- Directed by: Scott Levy
- Screenplay by: Brendan Broderick
- Story by: Victoria Muspratt
- Produced by: Mary Ann Fisher; Roger Corman;
- Starring: Greg Evigan; Alexandra Paul; Briana Evigan;
- Cinematography: Christopher Baffa
- Edited by: John Gilbert
- Music by: Christopher Lennertz
- Production companies: New Concorde; Transpacific Corp.;
- Distributed by: Concorde Anois
- Release date: July 13, 1996;
- Running time: 83 minutes
- Country: United States
- Language: English

= Spectre (1996 film) =

Spectre (also known as House of the Damned and Escape to Nowhere) is a 1996 American horror film directed by Scott Levy and starring Greg Evigan and Alexandra Paul. The film follows an American family who move into an Irish mansion haunted by a multitude of ghosts.
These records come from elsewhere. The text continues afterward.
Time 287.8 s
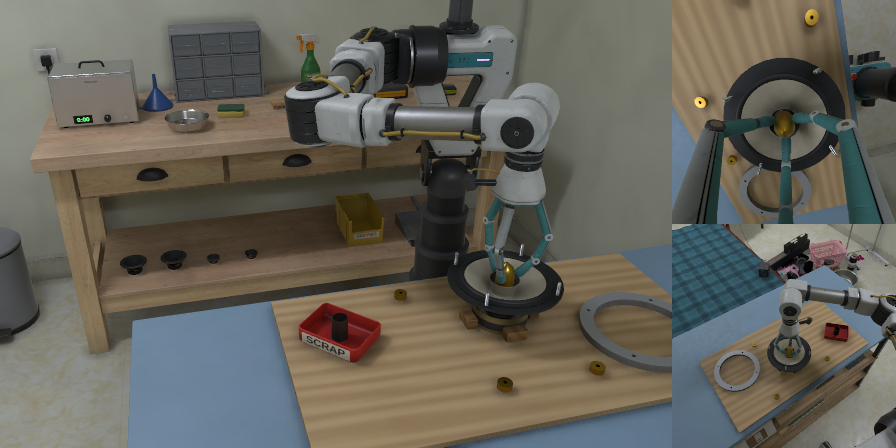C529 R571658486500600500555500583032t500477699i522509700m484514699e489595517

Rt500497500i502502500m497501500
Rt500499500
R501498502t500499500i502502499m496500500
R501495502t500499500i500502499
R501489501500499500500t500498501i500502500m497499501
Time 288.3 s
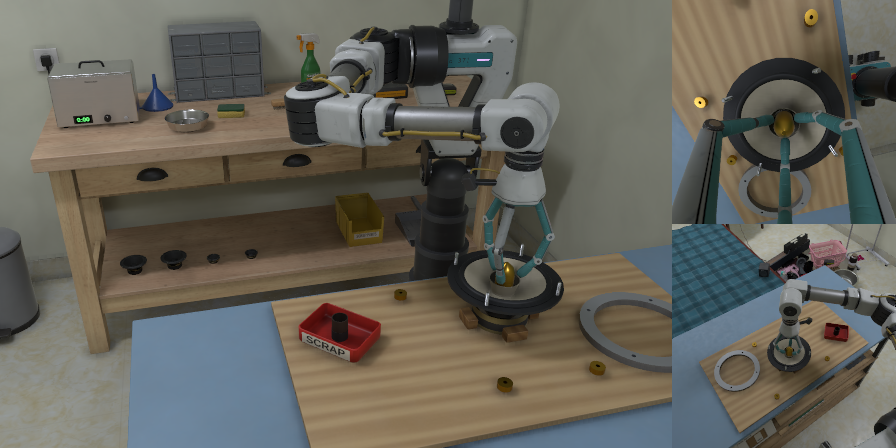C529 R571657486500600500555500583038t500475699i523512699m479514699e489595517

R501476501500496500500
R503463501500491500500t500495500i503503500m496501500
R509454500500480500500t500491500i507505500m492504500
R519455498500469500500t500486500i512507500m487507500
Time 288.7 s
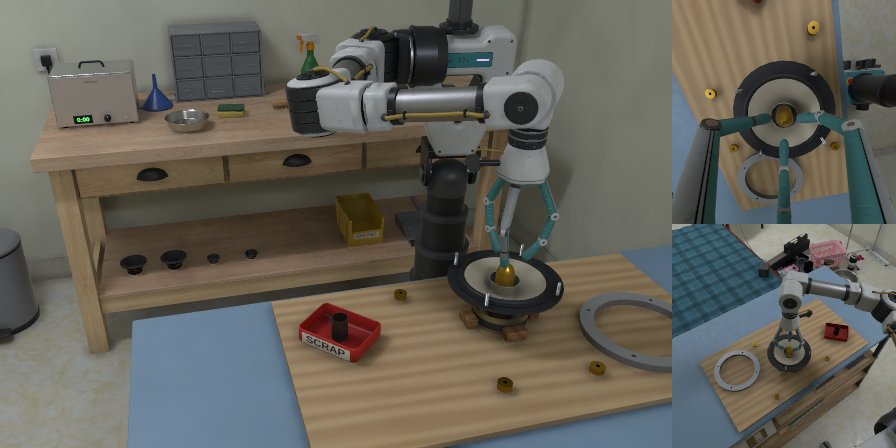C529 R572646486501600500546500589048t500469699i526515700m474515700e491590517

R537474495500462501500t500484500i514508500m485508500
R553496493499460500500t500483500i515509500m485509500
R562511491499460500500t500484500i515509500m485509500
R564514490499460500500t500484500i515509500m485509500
The film screened on Showtime as part of the Roger Corman Presents series.

==Plot==
Two maids are sent to clean Glen Abbey Manor, a remote estate in Ireland, and encounter several frightening occurrences. One of the maids is attacked by rats and attempts to flee in her car, which inexplicably explodes.

Some time later, married American couple Will and Maura South, along with their daughter, Aubrey, move into Glen Abbey after Maura inherits it from a relative. Their marriage has been in crisis after Will, a writer, was unfaithful to Maura. Almost immediately after moving in, the family are plagued by various odd occurrences, such as disembodied voices, and Will's computer crashing. On their first night, Aubrey is attacked by a monstrous apparition in her room, which vanishes. Terrified, Will and Maura consult Edward Shea, a self-proclaimed clairvoyant, to investigate the home.
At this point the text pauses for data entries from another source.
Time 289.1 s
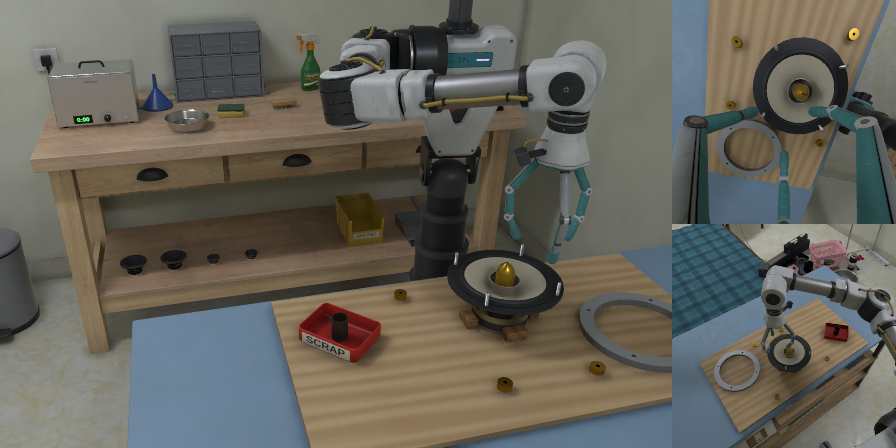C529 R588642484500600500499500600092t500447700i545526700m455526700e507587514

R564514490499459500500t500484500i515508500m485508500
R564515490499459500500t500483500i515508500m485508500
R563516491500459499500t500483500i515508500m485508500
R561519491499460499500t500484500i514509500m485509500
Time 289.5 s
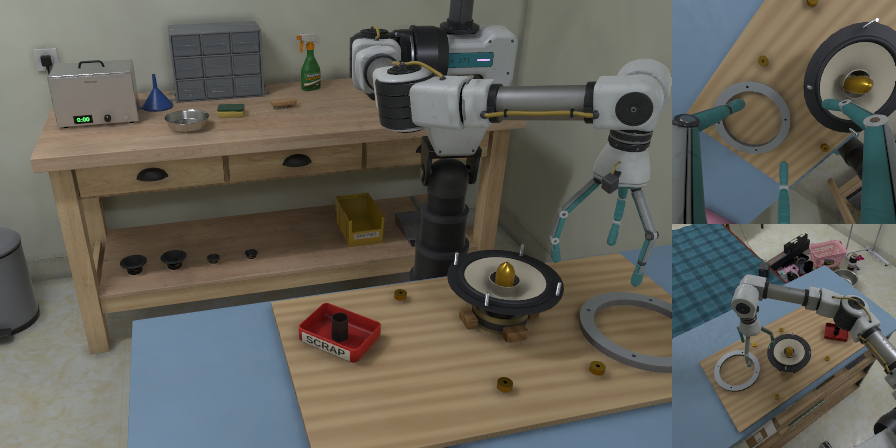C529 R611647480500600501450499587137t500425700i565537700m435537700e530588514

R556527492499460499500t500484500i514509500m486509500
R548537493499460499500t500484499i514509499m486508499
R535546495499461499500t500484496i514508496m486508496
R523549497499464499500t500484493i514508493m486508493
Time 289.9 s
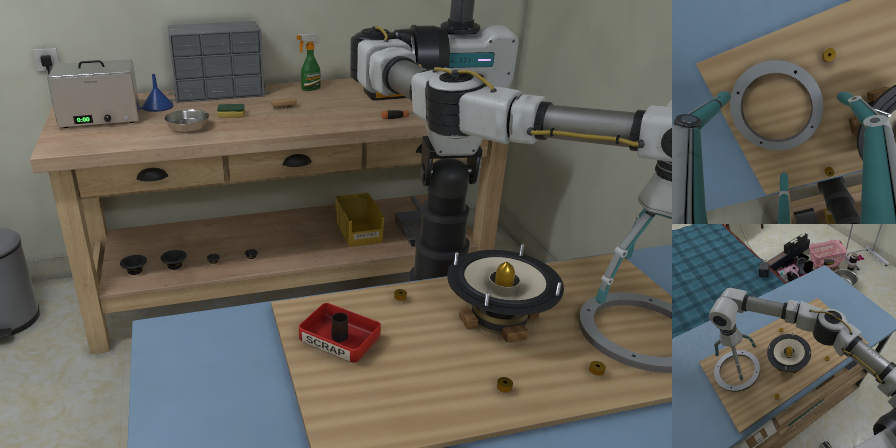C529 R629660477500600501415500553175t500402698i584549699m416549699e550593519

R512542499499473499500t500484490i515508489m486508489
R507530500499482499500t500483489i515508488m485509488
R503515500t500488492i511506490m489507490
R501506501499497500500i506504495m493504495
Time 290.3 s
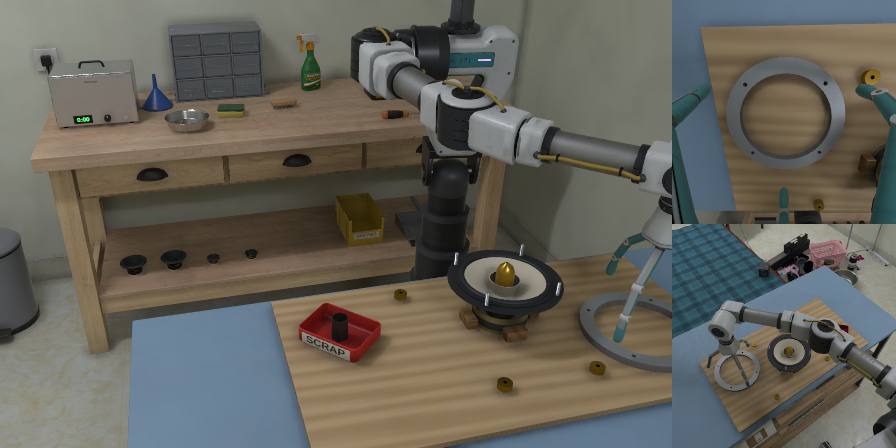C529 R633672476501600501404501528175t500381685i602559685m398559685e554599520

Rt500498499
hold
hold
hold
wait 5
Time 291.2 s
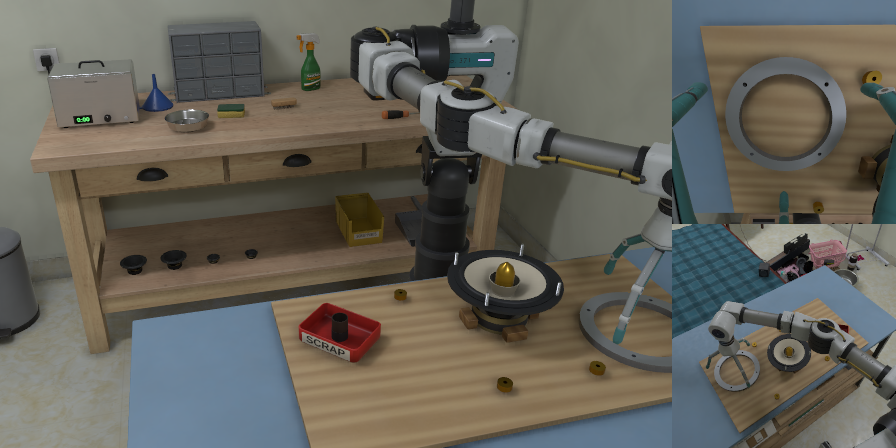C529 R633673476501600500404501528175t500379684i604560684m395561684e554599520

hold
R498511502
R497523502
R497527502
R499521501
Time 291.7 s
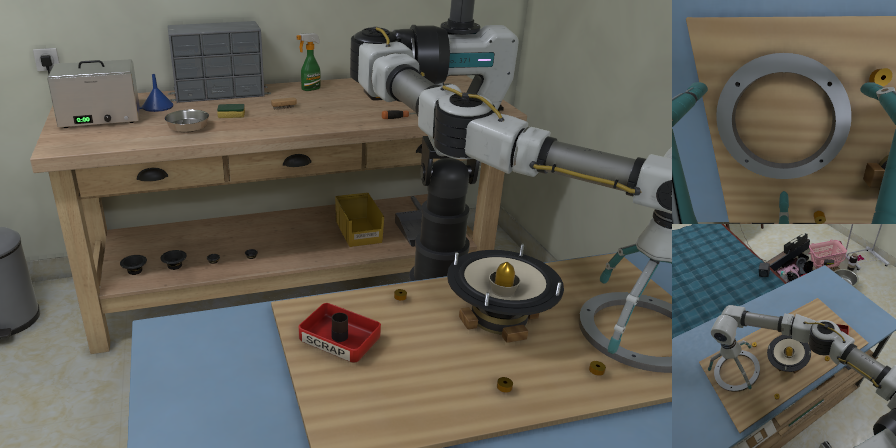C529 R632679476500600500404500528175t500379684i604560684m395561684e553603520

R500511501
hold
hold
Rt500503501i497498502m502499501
During an investigation with his assistant, Amy, Edward has a vision of a woman being sexually assaulted by a disembodied hand. Amy searches public death records on her computer and finds records of the Laundrigans, a family who resided in the home in the late 19th-century. James Laundrigan, the father, died of pneumonia, while his wife Marion committed suicide in the house; no death certificate exists for their daughter, Colleen. Maura is disturbed by this news, as Aubrey has mentioned the name Colleen, which she has attributed to one of her toy dolls.

Edward and Amy investigate the house's cellar, where Will discovered an amulet showing runic symbols. Behind a brick wall, they uncover Colleen's remains, who was apparently murdered by her mother. After Colleen is given a proper burial, Will and Maura invite Edward, Amy, and Father Seamus, the local parish priest, over for dinner. In her bedroom, Aubrey witnesses the apparition of a nun; meanwhile, during the dinner downstairs, Will, Maura, and their guests are violently attacked by a poltergeist, which shatters the windows and throws knives and utensils at them. Edward flees outside, and Will and Maura subsequently find his decapitated body on the ground, his severed head lying on a ledge above the doorway, beneath a gargoyle brandishing a scythe. When Will and Maura attempt to recover Aubrey from her bedroom, they find a bright light emanating from the room, and Aubrey missing.

Father Seamus explains that he placed the amulet in the basement of the home, and their disturbing of it unleashed supernatural energy, which was conjured by James and Marion Laundrigan, whom he claims practised black magic there. After Father Seamus completes a ritual, they discover Aubrey trapped behind the wall where Colleen's remains were found, and break it down to save her. After Father Seamus and Amy leave, Maura confronts Will, accusing him of having affection for Amy, which he denies. That night, Maura has a dream of Will taunting her while having sex with Amy. The following morning, as the family prepares to leave to return to California, Maura has a vision of Will having sex with Amy on the family car. Convinced the encounter actually occurred, she locks him out of the house and seals herself inside with Aubrey.

Apparently possessed, Maura locks Aubrey in her bedroom. Will goes to consult Father Seamus at the church, but finds him dead, kneeling at the altar. Meanwhile, Aubrey witnesses an apparition of Colleen before Maura attacks her with a cleaver. Will returns to the house, armed with a dagger left by Father Seamus, and manages to break inside, where he is attacked by Maura, armed with the cleaver and knives. Will wrestles Maura to the ground before stabbing her in the chest with the dagger. After, a beam of light emanates from the wound, and Maura awakens, healed and restored to her former self. The house suddenly begins to crumble around the three and they flee outside, where they witness it burst into a blazing inferno.

==Reception==
Caryn James of The New York Times said the film has "a few effectively scary moments, but it's more like a cut-rate version of The Exorcist than a real Roger Corman film. It's not for the fainthearted or the children." TV Guide awarded it two out of five stars, noting it as "an efficient shocker that should please fans of the genre, despite the fact that it offers nothing that hasn't been seen in dozens of similar films. The element of marital tension is just enough to unsettle the predictability of the family-in-peril mechanics (not to mention providing an excuse for some supernatural sexual shenanigans to spice up the proceedings)."